EU Proposes Shield for 175 Industries in Carbon MarketEwa Krukowska
The European Union’s regulator proposed expanding the list of industries in its emissions market that should be protected from relocating to regions without greenhouse-gas curbs.
The reviewed measure, which would cover a total of 175 industries from 2015 to 2019, includes sectors such as production of dietetic food. The European Commission also added manufacturers of non-electric domestic appliances to the list of industries particularly exposed to global competition and liable to move production abroad. The proposal would replace the existing regulation that protects 164 industries from so-called carbon leakage through 2014.
“Installations operating in these sectors and sub-sectors will receive a higher share of greenhouse-gas emission allowances free of charge in 2015 to 2019 than other sectors,” the commission said in a statement on its website.
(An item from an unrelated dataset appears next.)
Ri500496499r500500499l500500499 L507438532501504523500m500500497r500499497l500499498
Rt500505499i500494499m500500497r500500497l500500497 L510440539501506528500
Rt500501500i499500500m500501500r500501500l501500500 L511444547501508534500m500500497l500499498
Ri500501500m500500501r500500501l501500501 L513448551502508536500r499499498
The measure was sent to the bloc’s 28 member states yesterday and is scheduled to be first discussed by experts from national governments in the EU Climate Change Committee on May 7. After a vote in the committee, planned before the EU summer break that begins in August, the proposal will be sent for a three-month scrutiny to ministers and the European Parliament. The commission wants it to become binding before the end of this year, according to the statement yesterday.
The draft extends the provisions against carbon leakage for industries including manufacturers of steel, lime, cement and refined petroleum products. Producers of aluminum, precious metals, zinc and tin were also kept on the planned list, which according to EU legislation needs to be reviewed every five years. The list currently in force was approved in 2009.
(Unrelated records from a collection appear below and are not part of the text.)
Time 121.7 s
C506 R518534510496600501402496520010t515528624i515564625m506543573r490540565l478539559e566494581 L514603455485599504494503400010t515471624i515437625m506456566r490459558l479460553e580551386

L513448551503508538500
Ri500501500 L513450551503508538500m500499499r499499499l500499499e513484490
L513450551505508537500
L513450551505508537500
The commission used data from 2009-2011 and assumed a carbon price of 30 euros a metric ton to assess the risks for the industries, according to the proposal. EU emission permits for December delivery rose 0.6 percent to 5.27 euros at the ICE Futures Europe exchange in London yesterday.
The EU said its assumptions are justified as the price of carbon is expected to be “more strongly driven by mid- and long-term emission reductions” in the future. Earlier this year, the commission proposed to introduce automatic supply curbs in the carbon market and floated a plan to step up greenhouse-gas cuts to 40 percent in 2030. The current target is to reduce discharges by 20 percent in 2020 compared with 1990 levels.
Europe’s emissions trading system imposes pollution limits on about 12,000 installations owned by manufacturers and utilities and is the region’s key tool to reduce greenhouse gases, which scientists blame for global warming. In the current trading phase that started last year, the system is moving toward selling a greater share of emission permits at auctions.